LEXINGTON, Ky. - With the first two books of the Keeneland September sale complete, one of the success stories of the first part of the sale has been Liberation Farm and its partners, which have sold a pair of yearlings for more than $1 million apiece.

The first was Hip No. 317, a dark brown colt by El Prado out of the Clever Trick mare Swift and Classy, who brought $1 million on Tuesday from Legends Racing.

The second yearling to pass seven figures for Liberation Farm was Hip No. 1084, a dark bay or brown filly by Medaglia d'Oro out of the Forty Niner mare Amizette, who topped Thursday's session at $1.1 million on a bid from trainer Paul d'Arcy for the account of Karen Sanderson.

Rob Whiteley is the man behind Liberation Farm, which he founded after working as director of operations for Carl Icahn's Foxfield, building up and developing the breeding, racing, and sales business from 1987 through its dispersal 17 years later.
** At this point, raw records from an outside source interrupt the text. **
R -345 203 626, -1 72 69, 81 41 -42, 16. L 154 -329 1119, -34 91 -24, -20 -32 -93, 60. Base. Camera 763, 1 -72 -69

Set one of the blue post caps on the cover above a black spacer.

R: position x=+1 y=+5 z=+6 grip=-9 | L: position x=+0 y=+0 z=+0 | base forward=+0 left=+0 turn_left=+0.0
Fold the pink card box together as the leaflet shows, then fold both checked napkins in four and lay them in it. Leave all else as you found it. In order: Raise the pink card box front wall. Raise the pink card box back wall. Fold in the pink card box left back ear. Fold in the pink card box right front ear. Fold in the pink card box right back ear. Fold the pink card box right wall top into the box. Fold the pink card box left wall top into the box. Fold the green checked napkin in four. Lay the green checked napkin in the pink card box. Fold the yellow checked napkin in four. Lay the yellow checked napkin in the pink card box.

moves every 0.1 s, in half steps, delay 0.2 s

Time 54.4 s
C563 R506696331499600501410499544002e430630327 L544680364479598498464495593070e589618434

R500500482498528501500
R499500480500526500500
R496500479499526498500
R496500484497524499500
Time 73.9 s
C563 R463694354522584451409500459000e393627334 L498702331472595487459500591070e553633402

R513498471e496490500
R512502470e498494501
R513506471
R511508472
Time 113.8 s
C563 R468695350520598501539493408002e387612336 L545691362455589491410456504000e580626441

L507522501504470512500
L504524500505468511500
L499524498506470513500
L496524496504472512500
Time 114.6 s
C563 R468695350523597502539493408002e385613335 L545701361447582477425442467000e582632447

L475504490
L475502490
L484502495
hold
During that time, Foxfield bred more than 140 stakes horses, all mated by Whiteley, and the operation showed a profit before depreciation every year.
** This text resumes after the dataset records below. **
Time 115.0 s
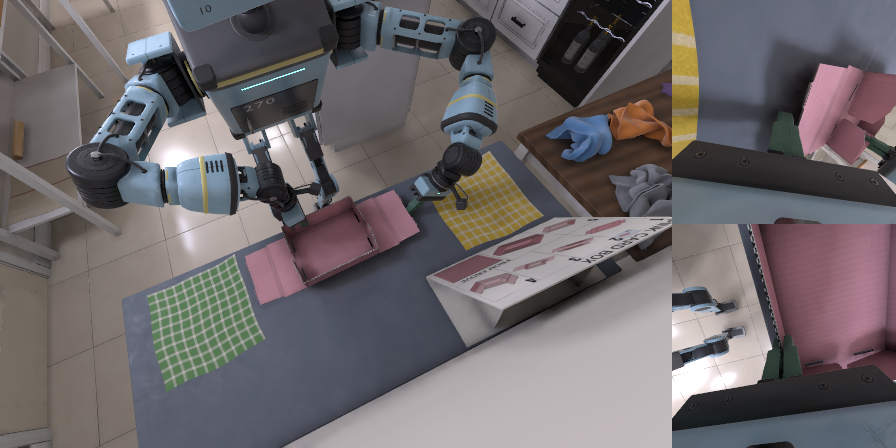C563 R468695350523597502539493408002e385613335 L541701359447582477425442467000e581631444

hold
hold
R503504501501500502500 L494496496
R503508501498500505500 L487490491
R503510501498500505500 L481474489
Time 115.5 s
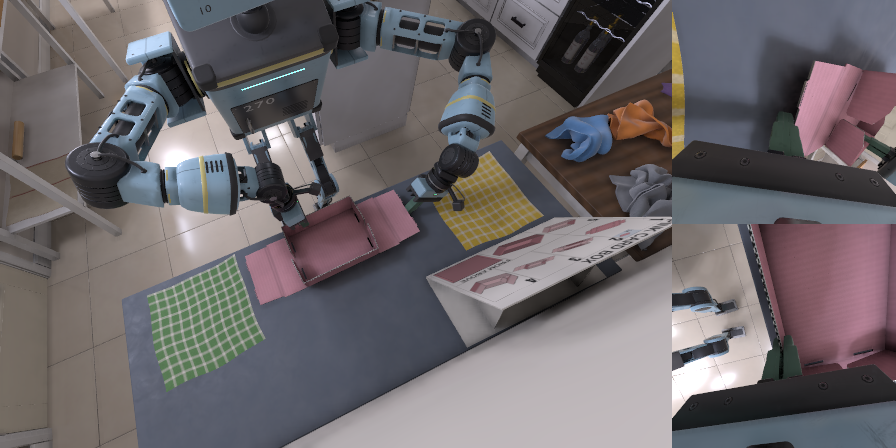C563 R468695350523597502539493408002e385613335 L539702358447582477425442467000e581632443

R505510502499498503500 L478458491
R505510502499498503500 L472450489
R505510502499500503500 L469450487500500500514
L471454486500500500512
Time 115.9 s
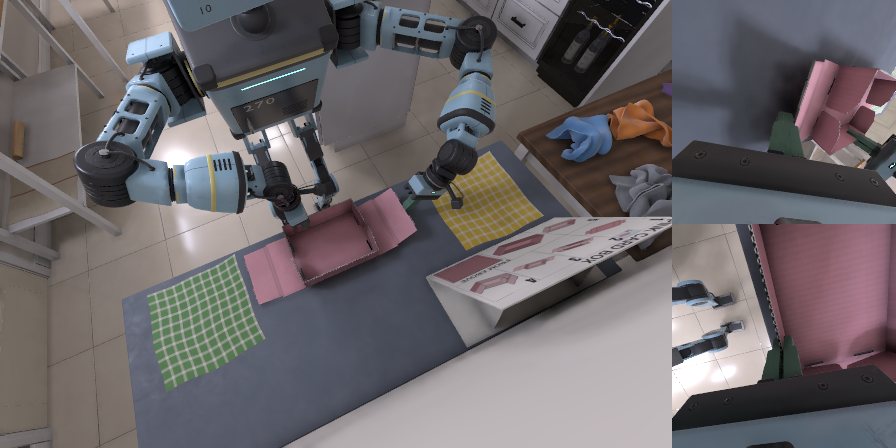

Using his experience with Foxfield as a model, Whiteley believed he could do the same thing for himself. "Working for Carl Icahn was great preparation for surviving in this marketplace," Whiteley said, "because my assignment with Foxfield was only to purchase breeding stock at 50 percent of my estimated fair-market value. Therefore, I was always under the gun to identify great value and bring it home."

Over the past two decades, nobody has done this like Whiteley, who purchased yearlings such as champion Meadow Star and future broodmares such as Lilac Garden, dam of Kentucky Oaks winner Blushing K.D.
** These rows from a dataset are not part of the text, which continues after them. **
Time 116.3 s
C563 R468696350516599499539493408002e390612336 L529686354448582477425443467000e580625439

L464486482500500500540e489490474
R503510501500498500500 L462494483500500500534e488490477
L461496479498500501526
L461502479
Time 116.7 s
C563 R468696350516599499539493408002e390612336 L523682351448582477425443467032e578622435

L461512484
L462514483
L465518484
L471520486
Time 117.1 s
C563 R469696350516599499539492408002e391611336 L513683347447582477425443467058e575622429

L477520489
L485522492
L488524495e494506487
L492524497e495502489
In searching for value, Whiteley's modus operandi has been to look where others turn away, especially believing in quality bloodlines and elite racing ability. He created success by picking up middle-aged mares who had disappointed their previous owners, and among the mares he purchased for Foxfield was Kentucky Oaks winner Blush With Pride, to breed to Deputy Minister, a mating that produced Better Than Honour, the dam of two Belmont Stakes winners - Jazil in 2006 and Rags to Riches last year - and this year's Peter Pan winner, Casino Drive.

Whiteley used this approach in purchasing the dams of his two seven-figure yearlings.

He said, "I was approached by Bert Welker, general manager of Stonewall, in January 2006 to look for and purchase mares under a co-ownership arrangement that could be bred to Stonewall's stallions. I found Amizette in the first group and Swift and Classy in the second at the Keeneland November sale in 2006."

Liberation Farm and Stonewall Farm purchased Amizette for $90,000 at the Keeneland January sale in 2006. The mare was in foal to Irish-based One Cool Cat, and the owners resold Amizette in January for $75,000 while she was in foal to A.P. Warrior.

All the co-owned mares are based at Trackside Farm with Tom Evans. Whiteley said, "The luckiest thing that happened to me in the horse business starting out was not purchasing Meadow Star and seven other eventual stakes winners to be the core of the Foxfield broodmare band, but finding Tom Evans and basing our operations at his farm. Tom and his crew have done a fabulous job over the years of raising the horses that I bred, and they should get most of the credit."

Both yearlings were consigned for Liberation Farm and associates by Trackside Farm, which is owned by Tom Evans and Pam Clark.

Evans said, "I worked for Lee Eaton for seven years when he was proving what an outstanding producer Courtly Dee was, and we had about five foals out of the mare before he sold her to Helen Alexander. That family has done well for anyone who has touched it."

Amizette was the last foal out of Broodmare of the Year Courtly Dee and "to get a filly from this family by a promising young stallion is a good investment," Evans said. "The filly had a great walk, and she was out all the time, but she had the same energy every single time she was out. She enjoyed the scrutiny."

The yearling filly out of Amizette also came to the September sale with a good update from her half-brother King of Rome (by Montjeu), who had won a Group 2 and a Group 3 stakes since the catalog went to press.

Furthermore, the yearling's sire, Medaglia d'Oro, has had 10 winners from his first crop of 2-year-olds, many of them coming in the last 30 days, including C.S. Silk, winner of the Grade 3 Arlington-Washington Lassie.

Whiteley said, "My assessment of Medaglia d'Oro was the main reason I jumped in with the Stonewall project. He's a magnificent individual, his tremendous race record speaks for itself, he is stamping his foals with his physique and quality, and I'm as surprised as everyone that he's having great success with his runners at 2.

"C.S. Silk was so impressive, going 45 and change for a half and then galloping away from the others, which stamps her as my early pick for the Breeders' Cup Juvenile Fillies. If Medaglia d'Oro continues in the way he has started, he will be at the top of the stallion ranks shortly."